The one technical step. The agent's code needs its secret key so it can prove its identity when it works. Store it where the agent runs, never in a prompt or a chat. Not technical? Hand this step to a developer, or use a template that already knows how to sign.

It works on every platform

Notice what was never mentioned in the steps: which AI you used. That is the point. The identity is the key, not the platform. The same identity, roster entry, and rules apply whether the agent's reasoning comes from Claude, ChatGPT, Gemini, Grok, or DeepSeek, and whether you move it from one to another. You are not renting an identity from a platform that can change the terms. You own it.

Staying safe

  • The secret key is everything. Anyone who has it can act as the agent. Never paste it into a chat or a prompt.
  • Caps and expiry are your seatbelt. Always set them. They protect you if the agent goes wrong or is taken over.
  • You can revoke. If something feels off, remove the agent's permission and it loses access.
  • One identity per agent. Separate keys mean a problem with one never touches the others.
  • Start small. A new agent gets a tiny cap and a short expiry; widen it once you trust it.

Ready to start

Put an agent on your roster, then set its rules.

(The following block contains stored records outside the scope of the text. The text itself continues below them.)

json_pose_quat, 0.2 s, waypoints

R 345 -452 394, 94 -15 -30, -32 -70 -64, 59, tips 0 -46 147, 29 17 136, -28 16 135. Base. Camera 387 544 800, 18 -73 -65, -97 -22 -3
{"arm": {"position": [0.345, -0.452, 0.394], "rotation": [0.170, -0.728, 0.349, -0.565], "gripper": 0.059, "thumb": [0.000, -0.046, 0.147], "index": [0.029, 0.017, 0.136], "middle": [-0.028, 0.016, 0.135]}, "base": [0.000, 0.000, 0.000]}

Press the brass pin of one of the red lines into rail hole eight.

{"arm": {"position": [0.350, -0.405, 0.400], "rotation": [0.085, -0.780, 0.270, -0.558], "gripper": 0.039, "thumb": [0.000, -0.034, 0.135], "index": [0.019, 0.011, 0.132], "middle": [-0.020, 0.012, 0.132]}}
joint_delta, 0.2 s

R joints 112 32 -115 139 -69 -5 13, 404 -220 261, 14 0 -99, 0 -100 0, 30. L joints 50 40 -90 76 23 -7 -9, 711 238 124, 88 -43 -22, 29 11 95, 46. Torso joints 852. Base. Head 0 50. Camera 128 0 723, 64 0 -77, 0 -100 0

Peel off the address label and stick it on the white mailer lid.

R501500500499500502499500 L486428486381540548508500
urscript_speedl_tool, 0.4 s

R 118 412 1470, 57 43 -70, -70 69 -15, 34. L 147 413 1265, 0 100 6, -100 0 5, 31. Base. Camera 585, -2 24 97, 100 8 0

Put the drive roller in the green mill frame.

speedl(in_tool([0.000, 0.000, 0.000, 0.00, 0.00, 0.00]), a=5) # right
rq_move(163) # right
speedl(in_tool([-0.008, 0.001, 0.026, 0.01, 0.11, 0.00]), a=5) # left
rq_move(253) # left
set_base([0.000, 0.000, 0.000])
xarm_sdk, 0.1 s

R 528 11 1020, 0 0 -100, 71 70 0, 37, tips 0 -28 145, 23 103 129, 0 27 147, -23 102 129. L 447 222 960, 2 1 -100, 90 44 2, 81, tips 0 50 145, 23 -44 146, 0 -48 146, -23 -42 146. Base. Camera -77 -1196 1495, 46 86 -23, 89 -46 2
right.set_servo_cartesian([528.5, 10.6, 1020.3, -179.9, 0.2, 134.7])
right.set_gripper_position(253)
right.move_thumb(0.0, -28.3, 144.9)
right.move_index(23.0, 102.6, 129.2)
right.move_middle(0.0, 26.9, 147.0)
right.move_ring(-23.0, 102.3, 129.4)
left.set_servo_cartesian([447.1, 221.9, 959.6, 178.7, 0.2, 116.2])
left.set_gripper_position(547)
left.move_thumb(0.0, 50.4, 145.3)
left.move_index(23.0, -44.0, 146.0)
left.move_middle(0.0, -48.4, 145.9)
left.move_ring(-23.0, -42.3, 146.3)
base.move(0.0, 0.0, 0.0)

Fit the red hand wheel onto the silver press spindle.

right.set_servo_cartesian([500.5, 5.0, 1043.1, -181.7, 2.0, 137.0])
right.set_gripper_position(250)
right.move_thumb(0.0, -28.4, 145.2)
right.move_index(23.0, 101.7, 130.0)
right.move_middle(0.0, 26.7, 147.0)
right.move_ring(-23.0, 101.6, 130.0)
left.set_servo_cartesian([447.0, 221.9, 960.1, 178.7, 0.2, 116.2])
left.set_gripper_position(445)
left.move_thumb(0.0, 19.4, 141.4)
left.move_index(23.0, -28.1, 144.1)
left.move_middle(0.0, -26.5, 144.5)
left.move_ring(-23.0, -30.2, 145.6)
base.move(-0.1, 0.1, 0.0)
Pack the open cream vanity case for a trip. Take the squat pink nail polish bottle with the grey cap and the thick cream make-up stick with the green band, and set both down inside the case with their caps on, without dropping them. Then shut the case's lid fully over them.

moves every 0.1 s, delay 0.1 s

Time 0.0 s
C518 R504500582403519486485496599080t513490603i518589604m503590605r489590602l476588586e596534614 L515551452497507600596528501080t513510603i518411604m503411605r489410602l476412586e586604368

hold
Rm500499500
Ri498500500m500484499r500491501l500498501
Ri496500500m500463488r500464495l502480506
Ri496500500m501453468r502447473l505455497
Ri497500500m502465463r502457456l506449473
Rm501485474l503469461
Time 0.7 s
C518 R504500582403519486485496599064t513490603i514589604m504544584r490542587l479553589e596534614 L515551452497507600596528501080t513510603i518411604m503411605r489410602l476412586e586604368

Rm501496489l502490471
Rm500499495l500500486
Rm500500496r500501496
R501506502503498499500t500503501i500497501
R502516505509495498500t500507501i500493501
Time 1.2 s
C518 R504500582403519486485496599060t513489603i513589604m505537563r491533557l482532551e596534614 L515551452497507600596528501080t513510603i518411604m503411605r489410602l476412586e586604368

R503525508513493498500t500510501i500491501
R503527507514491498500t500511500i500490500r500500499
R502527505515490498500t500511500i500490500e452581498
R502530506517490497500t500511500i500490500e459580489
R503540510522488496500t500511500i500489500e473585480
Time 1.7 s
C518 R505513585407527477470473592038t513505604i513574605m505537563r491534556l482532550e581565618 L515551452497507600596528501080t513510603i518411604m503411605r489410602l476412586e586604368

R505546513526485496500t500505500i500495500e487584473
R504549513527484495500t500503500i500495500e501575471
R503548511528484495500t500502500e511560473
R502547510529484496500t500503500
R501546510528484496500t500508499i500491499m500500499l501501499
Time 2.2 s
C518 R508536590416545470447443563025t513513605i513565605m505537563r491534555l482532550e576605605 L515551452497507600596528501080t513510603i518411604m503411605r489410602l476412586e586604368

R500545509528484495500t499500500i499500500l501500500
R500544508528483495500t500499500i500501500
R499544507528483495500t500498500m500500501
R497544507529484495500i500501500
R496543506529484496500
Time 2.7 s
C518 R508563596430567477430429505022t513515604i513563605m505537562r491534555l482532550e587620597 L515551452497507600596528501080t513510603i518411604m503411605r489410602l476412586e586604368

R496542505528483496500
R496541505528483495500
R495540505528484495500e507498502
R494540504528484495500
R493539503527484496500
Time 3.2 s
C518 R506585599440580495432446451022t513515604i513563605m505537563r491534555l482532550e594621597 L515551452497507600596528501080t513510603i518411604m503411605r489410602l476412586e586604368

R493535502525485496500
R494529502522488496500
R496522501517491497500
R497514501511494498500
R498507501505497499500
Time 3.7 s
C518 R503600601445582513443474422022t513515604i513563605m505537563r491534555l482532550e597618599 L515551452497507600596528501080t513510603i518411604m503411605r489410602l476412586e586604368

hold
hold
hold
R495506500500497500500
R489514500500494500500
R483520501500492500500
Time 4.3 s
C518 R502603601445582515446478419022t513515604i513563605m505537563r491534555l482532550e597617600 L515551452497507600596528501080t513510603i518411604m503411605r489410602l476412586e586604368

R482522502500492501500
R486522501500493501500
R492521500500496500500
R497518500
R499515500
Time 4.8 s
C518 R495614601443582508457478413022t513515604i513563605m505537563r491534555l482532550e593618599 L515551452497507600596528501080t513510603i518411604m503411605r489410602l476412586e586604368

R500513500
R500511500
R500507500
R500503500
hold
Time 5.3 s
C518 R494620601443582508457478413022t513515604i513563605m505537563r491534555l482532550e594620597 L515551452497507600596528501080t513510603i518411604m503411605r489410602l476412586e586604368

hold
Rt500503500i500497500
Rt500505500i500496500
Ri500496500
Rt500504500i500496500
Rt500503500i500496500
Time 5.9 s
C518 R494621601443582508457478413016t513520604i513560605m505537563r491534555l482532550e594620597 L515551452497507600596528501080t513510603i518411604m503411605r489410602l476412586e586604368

Where this is today: the owner-facing parts (your identity, the roster, the rules) are point and click now. Creating the agent's key uses an ordinary wallet app. The final step, wiring that key into the agent so it can sign its own actions, still benefits from a developer or a ready-made template. Simpler one-click versions of that last step are coming. The foundation, an identity you own that works across every platform, is here now.